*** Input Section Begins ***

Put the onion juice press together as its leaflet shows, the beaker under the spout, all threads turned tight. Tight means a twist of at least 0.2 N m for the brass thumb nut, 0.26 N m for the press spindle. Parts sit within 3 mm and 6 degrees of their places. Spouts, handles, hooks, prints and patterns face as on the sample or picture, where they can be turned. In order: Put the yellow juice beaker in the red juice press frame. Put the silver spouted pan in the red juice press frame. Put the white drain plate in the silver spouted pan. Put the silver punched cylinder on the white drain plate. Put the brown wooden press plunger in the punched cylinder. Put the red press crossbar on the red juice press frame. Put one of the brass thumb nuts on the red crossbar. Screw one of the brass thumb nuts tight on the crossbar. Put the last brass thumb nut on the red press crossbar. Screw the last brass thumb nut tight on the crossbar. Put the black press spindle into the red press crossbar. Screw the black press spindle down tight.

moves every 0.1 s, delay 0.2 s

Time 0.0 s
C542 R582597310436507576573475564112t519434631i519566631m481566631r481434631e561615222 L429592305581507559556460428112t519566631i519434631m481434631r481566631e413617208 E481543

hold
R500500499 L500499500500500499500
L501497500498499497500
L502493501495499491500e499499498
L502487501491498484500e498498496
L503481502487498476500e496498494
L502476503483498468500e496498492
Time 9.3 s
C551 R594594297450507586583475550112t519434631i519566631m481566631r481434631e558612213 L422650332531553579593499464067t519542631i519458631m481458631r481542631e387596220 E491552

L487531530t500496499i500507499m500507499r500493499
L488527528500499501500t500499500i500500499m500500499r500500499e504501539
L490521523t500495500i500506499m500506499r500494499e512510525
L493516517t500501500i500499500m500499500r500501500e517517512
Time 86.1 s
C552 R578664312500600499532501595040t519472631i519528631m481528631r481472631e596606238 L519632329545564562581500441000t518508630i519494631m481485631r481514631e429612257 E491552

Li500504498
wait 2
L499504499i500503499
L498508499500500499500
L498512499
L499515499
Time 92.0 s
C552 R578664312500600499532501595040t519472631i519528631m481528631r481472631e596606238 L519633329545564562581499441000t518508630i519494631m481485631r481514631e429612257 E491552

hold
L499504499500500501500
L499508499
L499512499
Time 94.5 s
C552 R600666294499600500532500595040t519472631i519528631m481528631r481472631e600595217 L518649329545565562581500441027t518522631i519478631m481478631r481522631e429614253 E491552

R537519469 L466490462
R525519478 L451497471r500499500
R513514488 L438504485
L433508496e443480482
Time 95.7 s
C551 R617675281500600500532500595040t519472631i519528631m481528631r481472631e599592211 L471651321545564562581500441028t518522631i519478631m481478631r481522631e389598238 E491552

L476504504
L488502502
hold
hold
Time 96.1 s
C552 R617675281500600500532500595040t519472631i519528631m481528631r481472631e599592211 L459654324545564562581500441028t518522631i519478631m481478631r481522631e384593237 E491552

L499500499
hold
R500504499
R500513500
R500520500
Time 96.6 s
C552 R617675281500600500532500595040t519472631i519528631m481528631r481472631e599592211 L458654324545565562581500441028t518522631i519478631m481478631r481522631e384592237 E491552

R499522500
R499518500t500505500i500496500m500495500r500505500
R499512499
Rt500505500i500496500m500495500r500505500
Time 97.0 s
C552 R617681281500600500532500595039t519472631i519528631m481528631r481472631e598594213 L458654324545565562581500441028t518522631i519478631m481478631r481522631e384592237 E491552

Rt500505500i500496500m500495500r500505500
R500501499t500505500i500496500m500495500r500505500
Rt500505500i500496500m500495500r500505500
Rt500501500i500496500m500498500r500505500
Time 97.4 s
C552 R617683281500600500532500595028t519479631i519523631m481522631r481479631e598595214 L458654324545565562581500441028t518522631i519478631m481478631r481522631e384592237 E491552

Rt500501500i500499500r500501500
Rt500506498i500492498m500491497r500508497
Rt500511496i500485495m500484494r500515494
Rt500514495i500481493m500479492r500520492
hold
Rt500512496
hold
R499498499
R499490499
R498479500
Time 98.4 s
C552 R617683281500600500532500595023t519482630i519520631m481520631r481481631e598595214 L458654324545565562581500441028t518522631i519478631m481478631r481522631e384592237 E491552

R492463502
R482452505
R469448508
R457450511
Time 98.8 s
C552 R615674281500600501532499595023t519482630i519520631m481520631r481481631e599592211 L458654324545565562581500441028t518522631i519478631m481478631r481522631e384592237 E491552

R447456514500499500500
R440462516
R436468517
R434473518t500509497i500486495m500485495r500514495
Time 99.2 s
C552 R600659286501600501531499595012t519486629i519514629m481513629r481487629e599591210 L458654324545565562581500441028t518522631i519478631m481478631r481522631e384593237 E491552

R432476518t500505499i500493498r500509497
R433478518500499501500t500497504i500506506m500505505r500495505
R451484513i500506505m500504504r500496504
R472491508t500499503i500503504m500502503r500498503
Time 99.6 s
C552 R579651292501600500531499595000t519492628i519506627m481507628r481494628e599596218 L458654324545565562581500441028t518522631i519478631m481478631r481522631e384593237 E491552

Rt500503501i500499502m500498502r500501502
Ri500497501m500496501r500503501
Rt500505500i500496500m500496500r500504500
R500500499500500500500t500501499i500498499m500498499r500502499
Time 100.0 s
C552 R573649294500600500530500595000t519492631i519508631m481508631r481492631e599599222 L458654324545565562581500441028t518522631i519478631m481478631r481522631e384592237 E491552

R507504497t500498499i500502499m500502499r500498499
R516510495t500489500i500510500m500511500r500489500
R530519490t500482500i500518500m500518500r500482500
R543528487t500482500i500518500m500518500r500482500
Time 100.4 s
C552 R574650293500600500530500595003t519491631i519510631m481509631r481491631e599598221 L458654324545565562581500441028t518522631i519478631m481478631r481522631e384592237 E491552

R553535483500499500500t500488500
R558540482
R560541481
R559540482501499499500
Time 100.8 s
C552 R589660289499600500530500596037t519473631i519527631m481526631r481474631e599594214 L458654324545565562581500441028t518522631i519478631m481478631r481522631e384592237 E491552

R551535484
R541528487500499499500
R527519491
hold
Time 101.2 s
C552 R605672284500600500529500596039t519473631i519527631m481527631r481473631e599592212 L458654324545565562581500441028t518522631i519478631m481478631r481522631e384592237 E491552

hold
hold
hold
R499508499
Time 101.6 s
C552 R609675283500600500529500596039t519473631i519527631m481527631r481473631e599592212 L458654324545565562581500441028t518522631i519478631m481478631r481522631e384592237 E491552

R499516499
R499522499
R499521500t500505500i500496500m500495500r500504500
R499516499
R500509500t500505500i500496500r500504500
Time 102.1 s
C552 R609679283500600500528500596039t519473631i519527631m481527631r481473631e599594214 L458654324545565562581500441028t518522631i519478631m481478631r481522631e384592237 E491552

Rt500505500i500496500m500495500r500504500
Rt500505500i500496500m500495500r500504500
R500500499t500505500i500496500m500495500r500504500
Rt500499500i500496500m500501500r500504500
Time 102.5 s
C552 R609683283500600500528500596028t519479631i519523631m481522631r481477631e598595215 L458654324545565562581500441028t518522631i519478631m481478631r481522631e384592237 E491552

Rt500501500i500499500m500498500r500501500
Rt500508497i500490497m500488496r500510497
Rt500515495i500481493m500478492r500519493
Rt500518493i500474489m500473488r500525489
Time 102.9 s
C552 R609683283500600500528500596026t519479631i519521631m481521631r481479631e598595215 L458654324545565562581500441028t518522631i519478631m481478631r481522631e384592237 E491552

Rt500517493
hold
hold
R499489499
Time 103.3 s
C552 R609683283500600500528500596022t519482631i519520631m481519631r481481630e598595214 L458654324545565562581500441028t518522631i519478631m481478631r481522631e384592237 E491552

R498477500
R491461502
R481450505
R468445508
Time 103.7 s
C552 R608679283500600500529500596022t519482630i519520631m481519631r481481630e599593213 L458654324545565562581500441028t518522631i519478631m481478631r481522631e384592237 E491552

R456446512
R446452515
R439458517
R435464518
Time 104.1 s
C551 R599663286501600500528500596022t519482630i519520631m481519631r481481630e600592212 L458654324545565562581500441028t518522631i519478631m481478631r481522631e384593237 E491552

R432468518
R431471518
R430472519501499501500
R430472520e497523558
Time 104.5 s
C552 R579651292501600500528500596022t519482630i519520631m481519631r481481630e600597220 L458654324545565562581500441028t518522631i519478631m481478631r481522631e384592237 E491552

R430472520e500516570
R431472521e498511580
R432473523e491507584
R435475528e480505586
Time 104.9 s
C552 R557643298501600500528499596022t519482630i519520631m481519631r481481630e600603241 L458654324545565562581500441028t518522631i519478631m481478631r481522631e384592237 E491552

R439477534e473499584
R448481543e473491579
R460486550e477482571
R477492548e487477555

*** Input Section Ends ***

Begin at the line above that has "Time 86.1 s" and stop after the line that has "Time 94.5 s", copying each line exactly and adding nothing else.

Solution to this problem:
Time 86.1 s
C552 R578664312500600499532501595040t519472631i519528631m481528631r481472631e596606238 L519632329545564562581500441000t518508630i519494631m481485631r481514631e429612257 E491552

Li500504498
wait 2
L499504499i500503499
L498508499500500499500
L498512499
L499515499
Time 92.0 s
C552 R578664312500600499532501595040t519472631i519528631m481528631r481472631e596606238 L519633329545564562581499441000t518508630i519494631m481485631r481514631e429612257 E491552

hold
L499504499500500501500
L499508499
L499512499
Time 94.5 s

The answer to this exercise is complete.